Public Health Disclosures
Under HIPAA, covered entity health care providers may disclose PHI about individuals who have been exposed to, or are suspected of having contracted, COVID-19 to public health authorities authorized by law to receive such information for preventing or controlling the spread of disease. However, providers should consult applicable authority under state law before relying solely on HIPAA as authorizing a permissive disclosure. Some states have mandatory public health reporting obligations. Further, reporting obligations and options may vary depending on whether the subject individual is a patient, workforce member who is not a patient, or workforce member who is also a patient.
For permissive reporting to public health authorities, covered entity providers should limit disclosures to minimum necessary information (e.g., information needed by the public health authority to conduct activities to prevent or control the spread of COVID-19).
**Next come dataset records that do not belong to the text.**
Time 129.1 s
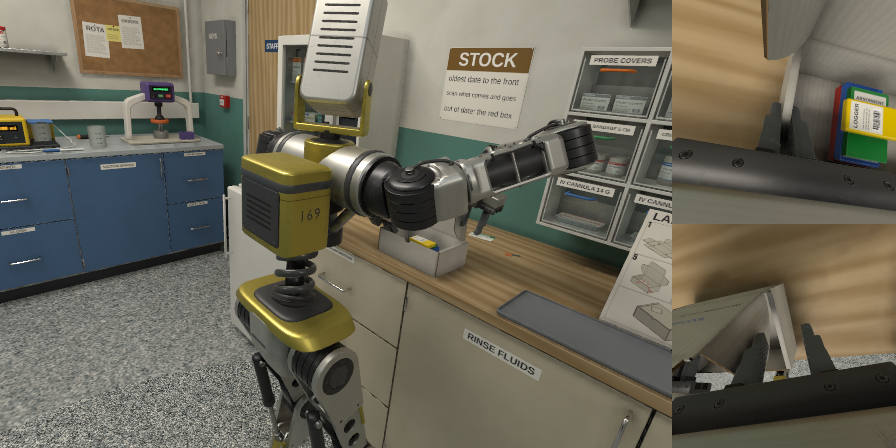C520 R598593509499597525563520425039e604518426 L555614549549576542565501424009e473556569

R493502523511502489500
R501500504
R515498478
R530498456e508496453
In addition, public health disclosures are not excluded from accounting of disclosures obligations, so covered entity providers should be prepared to record and supply individuals with required accounting information.
First Responder Access
On March 24, OCR issued guidance outlining how providers may disclose health information about an individual infected with or exposed to COVID-19 to law enforcement, paramedics, and other first responders (in addition to public health authorities) without patient authorization. The guidance outlines disclosures for treatment purposes, when first responders may be at risk of infection, and provides additional specific examples related to EMS and 911 call centers. The guidance also reminds providers of the general obligation (with limited exceptions) to limit disclosures to minimally necessary information.
State Law Still Applies
The HIPAA limited waiver and emergency situation do not, without more, waive state privacy laws. While the waiver allows some flexibility with HIPAA compliance, we are still waiting to see if state regulators will take any action to waive state privacy obligations (either those that mirror HIPAA or those that are more protective than HIPAA).
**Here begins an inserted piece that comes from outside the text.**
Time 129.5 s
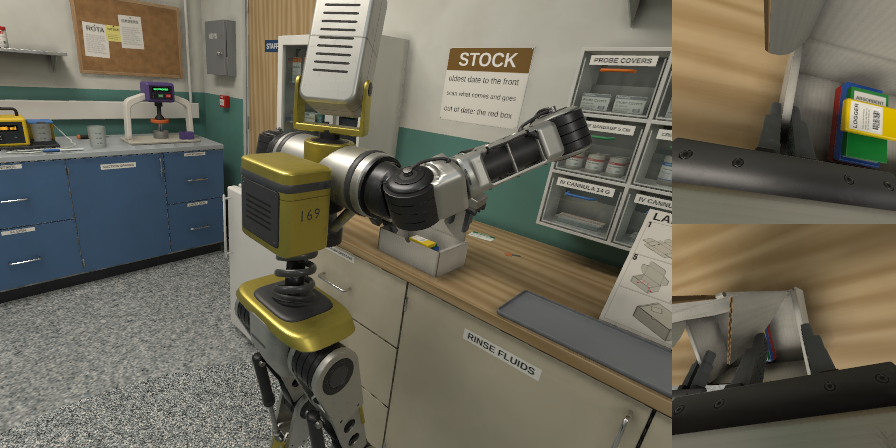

Providers should familiarize themselves with permissive and mandatory reporting obligations and state-specific obligations regarding handling, use, and disclosure of patient information.
Sensitive Health Information
In addition to HIPAA, health and life sciences entities are familiar with additional legal obligations related to particularly sensitive health information, including alcohol and drug abuse treatment records, HIV, mental health, etc. These increased protections remain in place without express waivers or exceptions for emergencies.
The Substance Abuse and Mental Health Services Administration (SAMHSA) released guidance on March 19 regarding COVID-19 and 42 C.F.R. Part 2 to ensure that substance use disorder (SUD) treatment services are uninterrupted during the public health emergency. Noting the increased need for telehealth services, including telephonic consultations, and the difficulty in obtaining written consent for disclosure of SUD records, SAMHSA noted that Part 2 prohibitions would not apply to these situations to the extent that a medical emergency exists (as determined by the provider).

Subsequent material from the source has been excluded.